De kolommenstructuur maakt een bijna volledig vrije indeling mogelijk, zodat er ingespeeld kan worden op veranderingen in de opleiding- of organisatiestructuur. Uitganspunt is dat de beheerder zelfstandig zonder aannemers of installateurs de indeling en de werkplekken kan wijzigen. Om dit te bereiken zijn er geen verlaagde plafonds en zijn de installaties decentraal uitgevoerd. Door de decentrale luchtbehandeling te integreren in de gevel en de elektra en data installatie op te nemen in een geïntegreerd vloersysteem zijn indelingswijzigingen eenvoudig mogelijk. De bouwkundige en technische infrastructuur van de laboratoria maakt het mogelijk dat verschillende onderzoeken snel kunnen afwisselen en laboratoriumruimten intensief gebruikt kunnen worden.
Akoestiek is integraal opgelost in een speciaal voor dit project ontwikkelde betonvloer. Gevelpuien zijn aan de buitenzijde afgewerkt met aluminium lijsten en de houten zonneluifels zijn van onbehandeld hout, zodat geen onderhoud nodig is. Bij de materiaalkeuze hebben gebruiksvriendelijkheid en het beperken van onderhoudskosten een belangrijke rol gespeeld. De constructieve elementen zijn van schoon beton waarbij in de kist een structuurmat is toegepast.
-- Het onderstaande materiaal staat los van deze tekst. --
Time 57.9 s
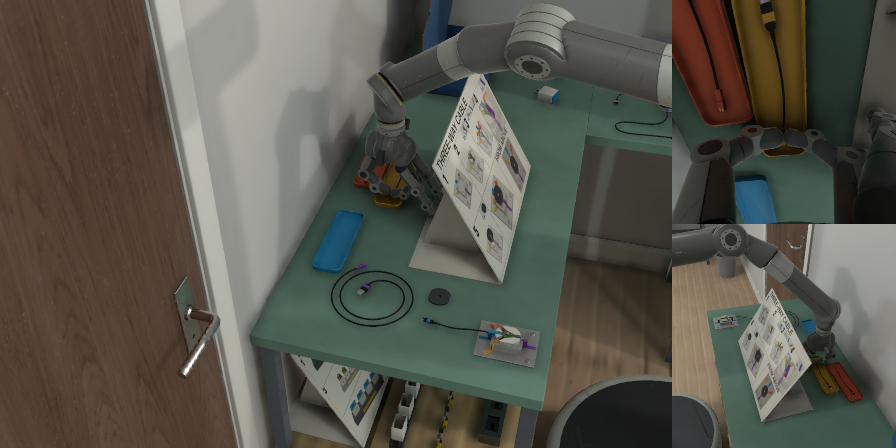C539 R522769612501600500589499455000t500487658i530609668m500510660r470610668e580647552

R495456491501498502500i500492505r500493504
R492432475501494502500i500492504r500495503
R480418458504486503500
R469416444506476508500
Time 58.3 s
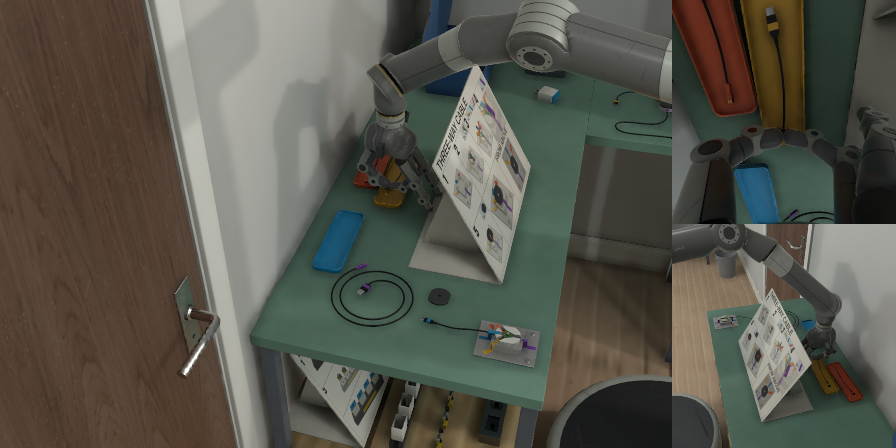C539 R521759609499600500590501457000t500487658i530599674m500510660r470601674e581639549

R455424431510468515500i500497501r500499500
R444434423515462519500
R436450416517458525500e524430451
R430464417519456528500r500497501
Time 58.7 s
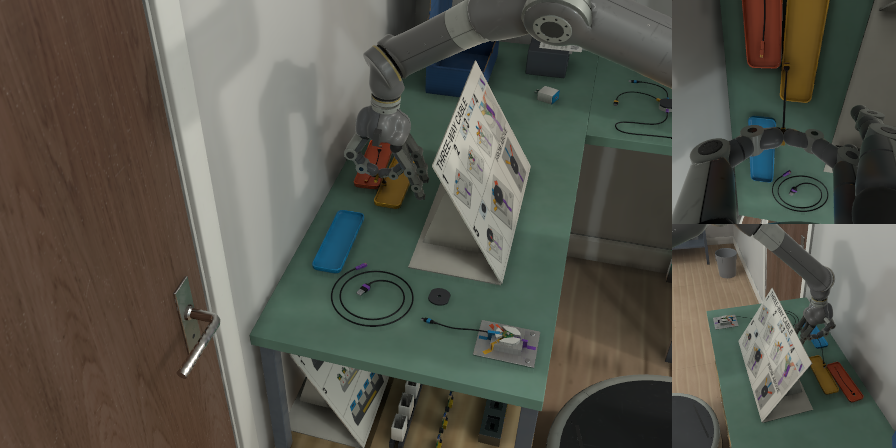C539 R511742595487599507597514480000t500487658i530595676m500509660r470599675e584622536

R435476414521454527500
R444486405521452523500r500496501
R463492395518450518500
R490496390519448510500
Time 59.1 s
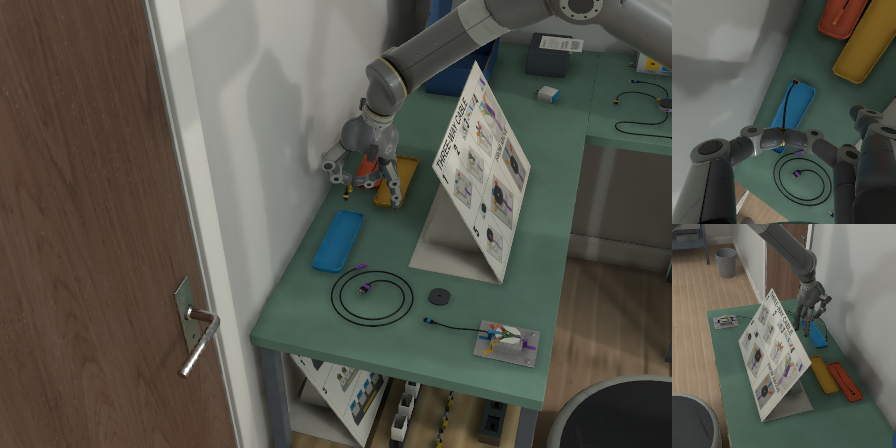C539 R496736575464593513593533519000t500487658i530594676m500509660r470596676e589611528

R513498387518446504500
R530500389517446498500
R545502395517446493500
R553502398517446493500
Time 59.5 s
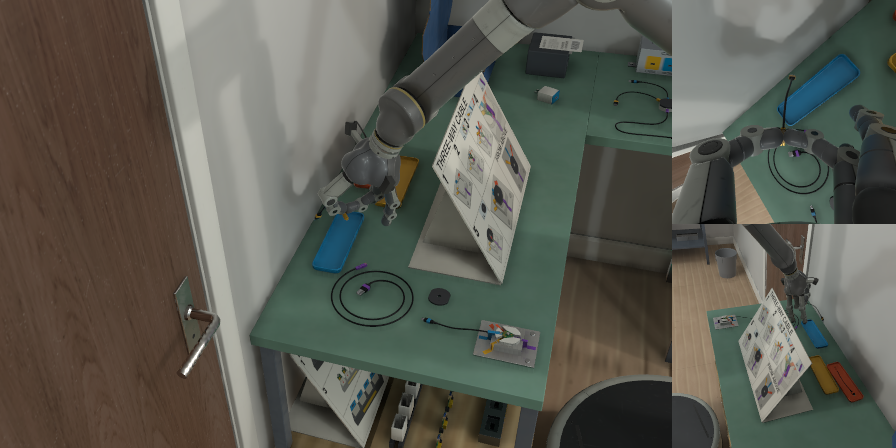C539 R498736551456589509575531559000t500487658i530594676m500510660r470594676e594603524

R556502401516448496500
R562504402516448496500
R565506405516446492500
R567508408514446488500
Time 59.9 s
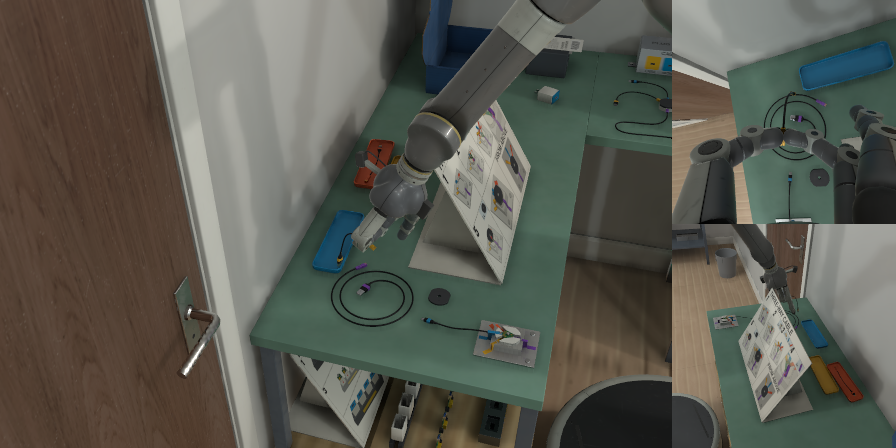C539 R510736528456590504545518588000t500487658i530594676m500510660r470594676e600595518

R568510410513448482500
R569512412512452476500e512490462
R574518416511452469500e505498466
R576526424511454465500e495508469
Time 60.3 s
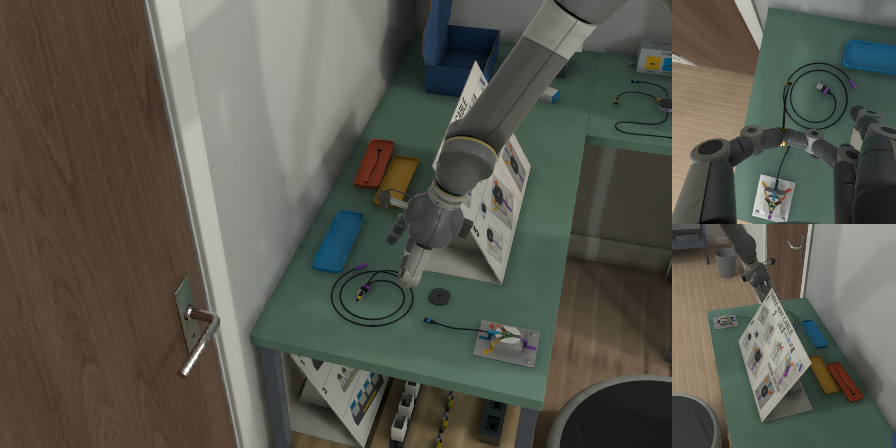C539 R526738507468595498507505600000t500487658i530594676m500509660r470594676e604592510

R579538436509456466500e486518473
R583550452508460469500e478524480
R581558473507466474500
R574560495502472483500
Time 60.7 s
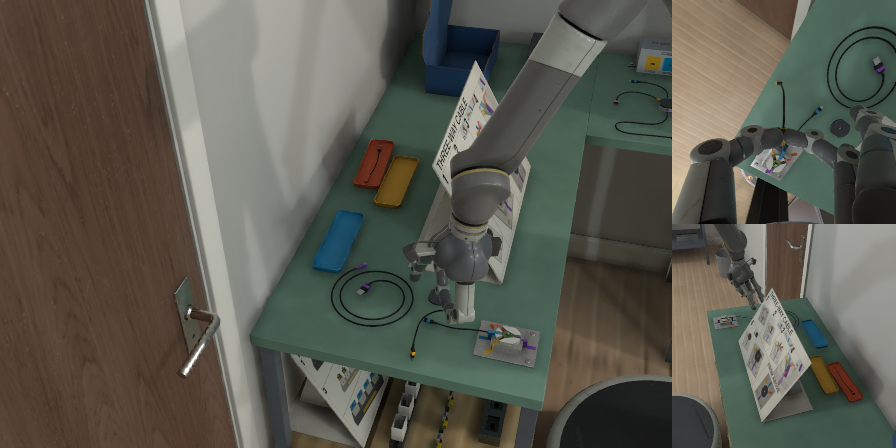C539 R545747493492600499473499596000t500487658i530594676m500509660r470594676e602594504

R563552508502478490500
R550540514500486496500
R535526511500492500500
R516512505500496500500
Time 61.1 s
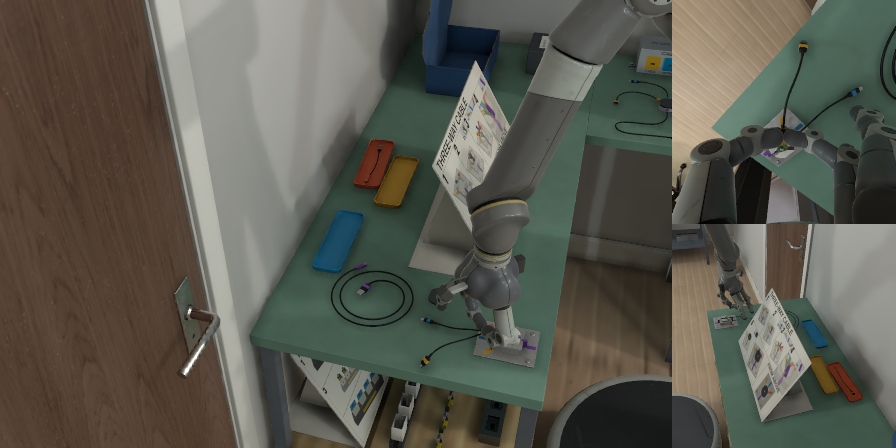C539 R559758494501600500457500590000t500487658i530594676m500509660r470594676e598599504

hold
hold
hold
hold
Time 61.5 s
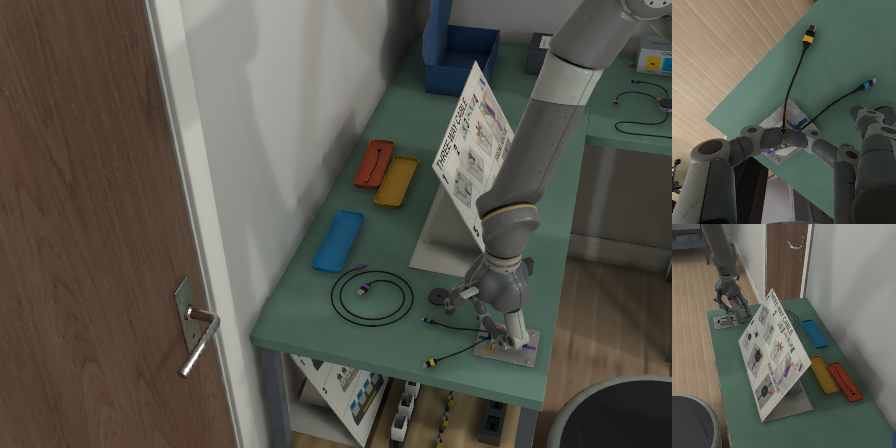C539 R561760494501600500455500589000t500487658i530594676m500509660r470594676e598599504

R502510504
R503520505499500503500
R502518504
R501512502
Voor Radix is een klimaatconcept ontwikkeld dat optimaal gebruik maakt van de voordelen van betonkernactivering: de thermische massa van de betonvloer wordt actief gebruikt voor het zeer gelijkmatig, comfortabel en energiezuinig koelen en verwarmen van de ruimten. In combinatie met een warmtepomp en warmte- en koudeopslag in de bodem is dit een zeer energiezuinig systeem. Door het achterwege laten van verlaagde plafonds is betonkernactivering optimaal en is een grote verdiepingshoogte mogelijk, waardoor het ruimtelijk effect versterkt wordt en het daglicht ver kan binnendringen in het gebouw.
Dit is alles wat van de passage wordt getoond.